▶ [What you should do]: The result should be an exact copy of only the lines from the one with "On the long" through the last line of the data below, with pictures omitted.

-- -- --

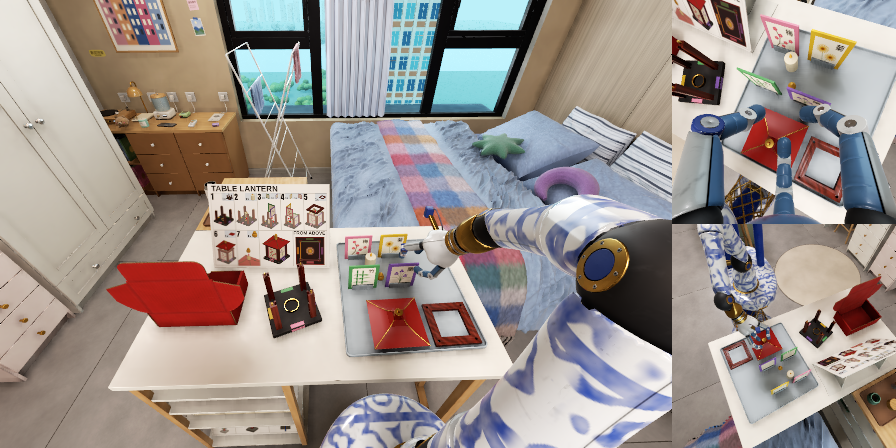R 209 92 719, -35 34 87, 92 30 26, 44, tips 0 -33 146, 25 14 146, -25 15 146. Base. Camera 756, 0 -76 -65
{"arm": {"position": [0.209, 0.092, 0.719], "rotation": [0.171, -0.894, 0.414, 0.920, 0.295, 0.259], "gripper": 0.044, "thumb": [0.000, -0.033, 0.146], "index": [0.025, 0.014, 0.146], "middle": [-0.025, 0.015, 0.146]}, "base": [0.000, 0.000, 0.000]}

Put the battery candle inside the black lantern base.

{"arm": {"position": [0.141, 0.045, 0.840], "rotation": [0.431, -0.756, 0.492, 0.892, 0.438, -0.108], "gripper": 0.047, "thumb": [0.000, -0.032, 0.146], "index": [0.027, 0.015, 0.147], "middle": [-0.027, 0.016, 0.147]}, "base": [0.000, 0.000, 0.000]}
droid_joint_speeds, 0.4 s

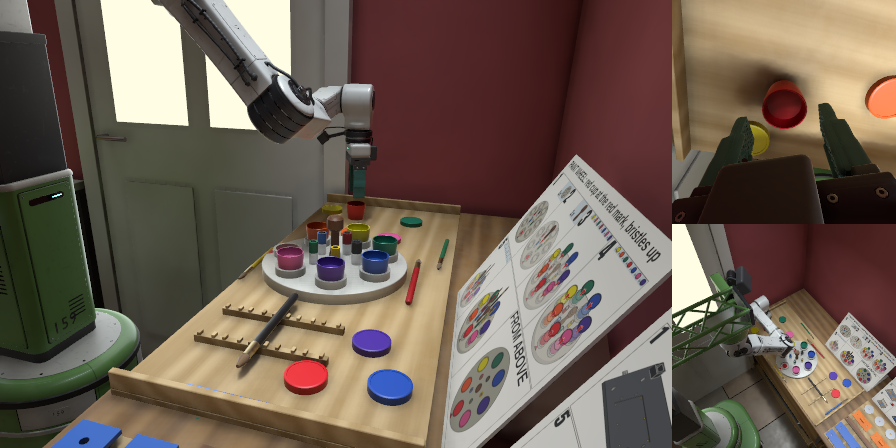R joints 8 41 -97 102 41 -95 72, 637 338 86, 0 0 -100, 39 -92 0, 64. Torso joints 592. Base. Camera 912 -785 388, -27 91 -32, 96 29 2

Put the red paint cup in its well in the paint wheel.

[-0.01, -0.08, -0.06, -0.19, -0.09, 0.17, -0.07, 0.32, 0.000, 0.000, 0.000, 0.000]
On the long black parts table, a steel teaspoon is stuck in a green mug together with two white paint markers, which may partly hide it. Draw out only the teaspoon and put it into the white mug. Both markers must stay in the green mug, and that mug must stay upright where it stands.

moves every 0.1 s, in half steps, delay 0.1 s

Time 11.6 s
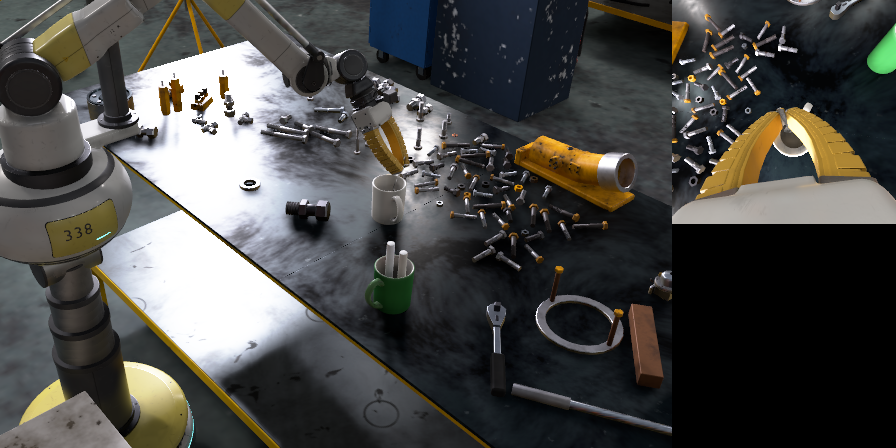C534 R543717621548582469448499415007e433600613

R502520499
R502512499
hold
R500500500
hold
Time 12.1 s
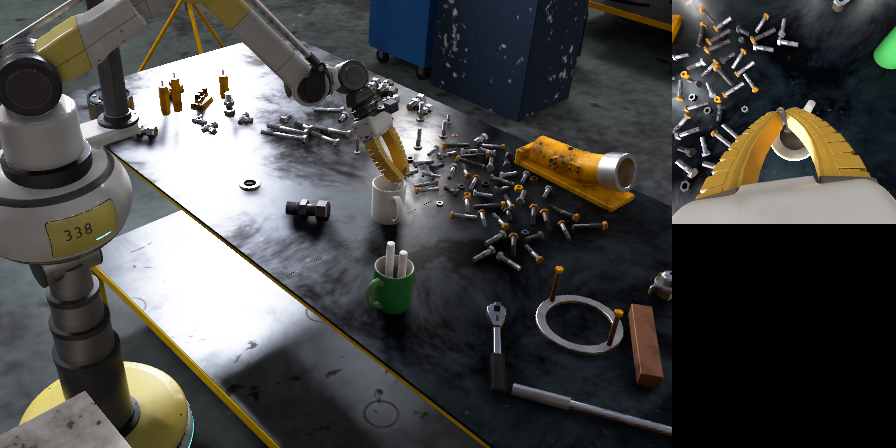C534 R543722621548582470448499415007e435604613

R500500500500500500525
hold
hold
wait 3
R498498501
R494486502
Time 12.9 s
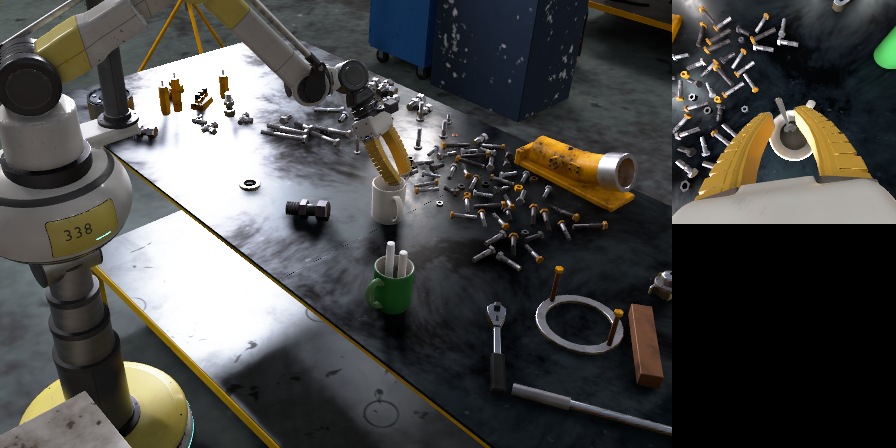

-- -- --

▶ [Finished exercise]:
On the long black parts table, a steel teaspoon is stuck in a green mug together with two white paint markers, which may partly hide it. Draw out only the teaspoon and put it into the white mug. Both markers must stay in the green mug, and that mug must stay upright where it stands.

moves every 0.1 s, in half steps, delay 0.1 s

Time 11.6 s
C534 R543717621548582469448499415007e433600613

R502520499
R502512499
hold
R500500500
hold
Time 12.1 s
C534 R543722621548582470448499415007e435604613

R500500500500500500525
hold
hold
wait 3
R498498501
R494486502
Time 12.9 s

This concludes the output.